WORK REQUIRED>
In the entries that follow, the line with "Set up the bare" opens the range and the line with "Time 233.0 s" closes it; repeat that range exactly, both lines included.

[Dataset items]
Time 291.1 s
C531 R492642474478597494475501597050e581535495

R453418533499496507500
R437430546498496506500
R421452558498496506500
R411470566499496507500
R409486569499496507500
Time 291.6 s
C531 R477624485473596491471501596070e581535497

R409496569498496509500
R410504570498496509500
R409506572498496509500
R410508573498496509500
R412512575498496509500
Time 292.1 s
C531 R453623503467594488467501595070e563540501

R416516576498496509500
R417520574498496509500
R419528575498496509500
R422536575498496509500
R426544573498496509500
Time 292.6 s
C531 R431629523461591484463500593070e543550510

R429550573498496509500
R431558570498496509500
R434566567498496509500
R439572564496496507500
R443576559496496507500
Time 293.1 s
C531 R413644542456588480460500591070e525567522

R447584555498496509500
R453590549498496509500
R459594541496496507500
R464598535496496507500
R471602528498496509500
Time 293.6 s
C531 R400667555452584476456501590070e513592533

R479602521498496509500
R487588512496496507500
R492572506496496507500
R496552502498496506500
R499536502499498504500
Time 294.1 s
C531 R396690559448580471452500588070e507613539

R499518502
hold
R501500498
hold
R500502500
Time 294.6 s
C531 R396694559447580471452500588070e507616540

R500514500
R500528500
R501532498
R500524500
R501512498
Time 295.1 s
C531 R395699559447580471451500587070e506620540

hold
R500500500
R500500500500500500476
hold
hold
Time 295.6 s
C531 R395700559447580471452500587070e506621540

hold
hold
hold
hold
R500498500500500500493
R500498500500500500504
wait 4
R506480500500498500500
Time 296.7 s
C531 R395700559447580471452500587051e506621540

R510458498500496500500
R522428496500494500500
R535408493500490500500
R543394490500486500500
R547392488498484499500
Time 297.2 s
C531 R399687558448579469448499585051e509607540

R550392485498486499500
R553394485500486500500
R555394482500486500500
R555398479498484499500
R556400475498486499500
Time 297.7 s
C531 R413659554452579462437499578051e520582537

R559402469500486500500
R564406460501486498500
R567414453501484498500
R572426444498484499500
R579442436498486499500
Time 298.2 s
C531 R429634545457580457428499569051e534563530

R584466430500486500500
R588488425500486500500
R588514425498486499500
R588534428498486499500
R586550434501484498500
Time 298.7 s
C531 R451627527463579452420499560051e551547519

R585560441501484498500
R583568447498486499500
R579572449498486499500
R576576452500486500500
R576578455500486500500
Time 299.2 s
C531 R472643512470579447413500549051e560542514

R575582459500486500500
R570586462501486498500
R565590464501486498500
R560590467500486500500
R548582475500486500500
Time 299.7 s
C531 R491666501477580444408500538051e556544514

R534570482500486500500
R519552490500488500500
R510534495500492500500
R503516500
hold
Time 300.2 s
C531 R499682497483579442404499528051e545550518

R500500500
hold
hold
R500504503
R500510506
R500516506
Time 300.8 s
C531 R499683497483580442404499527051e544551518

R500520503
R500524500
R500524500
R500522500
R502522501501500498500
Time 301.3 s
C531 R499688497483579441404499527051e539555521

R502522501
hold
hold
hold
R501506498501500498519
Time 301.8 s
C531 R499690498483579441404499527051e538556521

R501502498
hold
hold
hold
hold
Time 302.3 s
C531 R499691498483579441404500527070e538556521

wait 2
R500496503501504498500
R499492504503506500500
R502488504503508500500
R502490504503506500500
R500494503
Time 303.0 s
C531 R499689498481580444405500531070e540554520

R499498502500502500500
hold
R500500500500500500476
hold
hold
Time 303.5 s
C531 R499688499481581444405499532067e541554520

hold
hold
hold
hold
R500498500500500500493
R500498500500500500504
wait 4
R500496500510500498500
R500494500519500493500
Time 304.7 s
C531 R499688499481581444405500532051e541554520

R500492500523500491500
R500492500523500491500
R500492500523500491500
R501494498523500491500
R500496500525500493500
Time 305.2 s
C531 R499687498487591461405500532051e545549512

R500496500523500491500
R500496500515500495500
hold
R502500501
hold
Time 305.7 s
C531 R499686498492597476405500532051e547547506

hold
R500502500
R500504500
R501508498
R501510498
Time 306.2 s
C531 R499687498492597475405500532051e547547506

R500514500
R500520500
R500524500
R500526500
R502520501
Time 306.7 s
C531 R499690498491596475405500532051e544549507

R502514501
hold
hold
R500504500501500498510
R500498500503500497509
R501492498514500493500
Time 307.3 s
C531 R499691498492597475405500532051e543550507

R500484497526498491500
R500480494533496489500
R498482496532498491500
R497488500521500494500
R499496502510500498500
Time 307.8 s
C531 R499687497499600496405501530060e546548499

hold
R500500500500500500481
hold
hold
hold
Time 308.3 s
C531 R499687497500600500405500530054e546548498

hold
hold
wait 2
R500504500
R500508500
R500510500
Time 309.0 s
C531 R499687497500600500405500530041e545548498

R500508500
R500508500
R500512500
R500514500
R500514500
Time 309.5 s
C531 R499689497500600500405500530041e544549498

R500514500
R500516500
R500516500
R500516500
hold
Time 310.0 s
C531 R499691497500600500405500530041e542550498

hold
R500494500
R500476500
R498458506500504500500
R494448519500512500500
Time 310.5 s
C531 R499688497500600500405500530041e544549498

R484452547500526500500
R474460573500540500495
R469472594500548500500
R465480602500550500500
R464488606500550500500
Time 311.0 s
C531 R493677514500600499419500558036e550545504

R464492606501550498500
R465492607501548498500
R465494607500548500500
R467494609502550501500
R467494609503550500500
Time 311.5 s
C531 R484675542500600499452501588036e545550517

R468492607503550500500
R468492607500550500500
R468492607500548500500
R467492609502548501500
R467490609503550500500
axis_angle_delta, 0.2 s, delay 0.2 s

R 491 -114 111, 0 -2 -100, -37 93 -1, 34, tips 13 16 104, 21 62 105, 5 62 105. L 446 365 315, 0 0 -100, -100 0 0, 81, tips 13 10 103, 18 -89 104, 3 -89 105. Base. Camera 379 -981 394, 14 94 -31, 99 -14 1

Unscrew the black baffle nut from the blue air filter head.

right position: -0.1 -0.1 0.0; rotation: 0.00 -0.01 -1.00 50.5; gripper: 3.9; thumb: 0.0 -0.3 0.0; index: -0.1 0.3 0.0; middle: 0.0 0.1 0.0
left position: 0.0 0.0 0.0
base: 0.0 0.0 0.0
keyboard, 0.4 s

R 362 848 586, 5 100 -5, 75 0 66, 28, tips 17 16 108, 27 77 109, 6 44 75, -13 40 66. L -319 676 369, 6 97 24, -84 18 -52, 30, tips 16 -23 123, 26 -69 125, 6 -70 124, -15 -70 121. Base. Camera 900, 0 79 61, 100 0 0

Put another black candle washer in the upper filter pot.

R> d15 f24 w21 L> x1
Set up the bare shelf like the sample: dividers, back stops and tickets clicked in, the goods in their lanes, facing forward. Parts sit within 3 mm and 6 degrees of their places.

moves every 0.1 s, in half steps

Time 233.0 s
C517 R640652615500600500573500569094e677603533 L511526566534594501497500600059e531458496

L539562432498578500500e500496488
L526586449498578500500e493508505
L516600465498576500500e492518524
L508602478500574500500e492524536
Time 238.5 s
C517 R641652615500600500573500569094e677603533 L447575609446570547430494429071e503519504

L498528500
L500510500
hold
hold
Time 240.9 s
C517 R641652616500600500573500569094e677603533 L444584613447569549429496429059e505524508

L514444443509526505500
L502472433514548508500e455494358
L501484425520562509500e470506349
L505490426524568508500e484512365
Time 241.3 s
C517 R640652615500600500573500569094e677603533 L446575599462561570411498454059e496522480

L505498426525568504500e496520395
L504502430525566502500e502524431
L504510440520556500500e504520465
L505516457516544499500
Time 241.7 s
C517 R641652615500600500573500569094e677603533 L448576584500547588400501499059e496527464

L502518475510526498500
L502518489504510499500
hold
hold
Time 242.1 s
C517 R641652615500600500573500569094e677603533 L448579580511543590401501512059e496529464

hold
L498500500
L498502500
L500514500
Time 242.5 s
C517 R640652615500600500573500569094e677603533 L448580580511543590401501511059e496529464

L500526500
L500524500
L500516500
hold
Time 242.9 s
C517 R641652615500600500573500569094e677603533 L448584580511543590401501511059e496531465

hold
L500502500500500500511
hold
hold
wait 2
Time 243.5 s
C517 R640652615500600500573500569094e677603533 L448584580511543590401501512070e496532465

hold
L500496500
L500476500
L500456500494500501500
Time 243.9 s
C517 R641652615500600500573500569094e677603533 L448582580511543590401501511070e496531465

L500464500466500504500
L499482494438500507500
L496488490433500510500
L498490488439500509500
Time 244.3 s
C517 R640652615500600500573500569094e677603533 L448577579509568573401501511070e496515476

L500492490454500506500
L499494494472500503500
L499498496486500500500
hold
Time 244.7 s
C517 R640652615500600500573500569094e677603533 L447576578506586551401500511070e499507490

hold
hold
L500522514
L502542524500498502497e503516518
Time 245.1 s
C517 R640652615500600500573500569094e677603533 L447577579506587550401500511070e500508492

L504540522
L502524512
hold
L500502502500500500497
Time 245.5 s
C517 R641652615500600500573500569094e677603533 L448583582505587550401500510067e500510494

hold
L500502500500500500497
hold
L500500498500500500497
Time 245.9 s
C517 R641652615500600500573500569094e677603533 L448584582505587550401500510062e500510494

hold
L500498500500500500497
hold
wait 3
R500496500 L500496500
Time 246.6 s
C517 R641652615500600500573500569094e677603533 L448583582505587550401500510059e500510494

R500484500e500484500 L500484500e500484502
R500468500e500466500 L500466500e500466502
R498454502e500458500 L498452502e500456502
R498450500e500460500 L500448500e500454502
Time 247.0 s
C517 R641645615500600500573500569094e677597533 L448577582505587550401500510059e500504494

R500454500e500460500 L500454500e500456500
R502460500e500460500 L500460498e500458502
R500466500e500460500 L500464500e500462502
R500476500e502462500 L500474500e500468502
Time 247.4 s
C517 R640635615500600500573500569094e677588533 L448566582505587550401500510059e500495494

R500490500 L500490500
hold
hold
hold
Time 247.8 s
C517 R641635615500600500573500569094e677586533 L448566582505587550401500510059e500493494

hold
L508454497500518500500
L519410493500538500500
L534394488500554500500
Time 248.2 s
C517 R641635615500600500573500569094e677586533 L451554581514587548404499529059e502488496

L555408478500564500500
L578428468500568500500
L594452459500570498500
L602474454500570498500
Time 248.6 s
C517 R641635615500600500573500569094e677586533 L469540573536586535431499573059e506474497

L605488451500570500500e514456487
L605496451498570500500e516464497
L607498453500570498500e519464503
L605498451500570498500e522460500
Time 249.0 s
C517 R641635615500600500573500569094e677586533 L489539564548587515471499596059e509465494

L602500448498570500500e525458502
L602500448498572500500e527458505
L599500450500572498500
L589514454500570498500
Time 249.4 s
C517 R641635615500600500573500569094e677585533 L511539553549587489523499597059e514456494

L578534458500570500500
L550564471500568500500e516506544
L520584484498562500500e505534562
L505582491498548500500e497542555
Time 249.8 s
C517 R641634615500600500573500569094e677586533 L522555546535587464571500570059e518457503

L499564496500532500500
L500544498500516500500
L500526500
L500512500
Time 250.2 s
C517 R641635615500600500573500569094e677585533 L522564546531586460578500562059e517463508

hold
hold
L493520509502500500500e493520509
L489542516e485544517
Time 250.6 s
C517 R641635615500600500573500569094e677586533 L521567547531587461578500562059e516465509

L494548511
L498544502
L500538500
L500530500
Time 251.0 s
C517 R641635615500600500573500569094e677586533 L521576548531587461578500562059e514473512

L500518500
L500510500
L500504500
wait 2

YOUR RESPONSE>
Set up the bare shelf like the sample: dividers, back stops and tickets clicked in, the goods in their lanes, facing forward. Parts sit within 3 mm and 6 degrees of their places.

moves every 0.1 s, in half steps

Time 233.0 s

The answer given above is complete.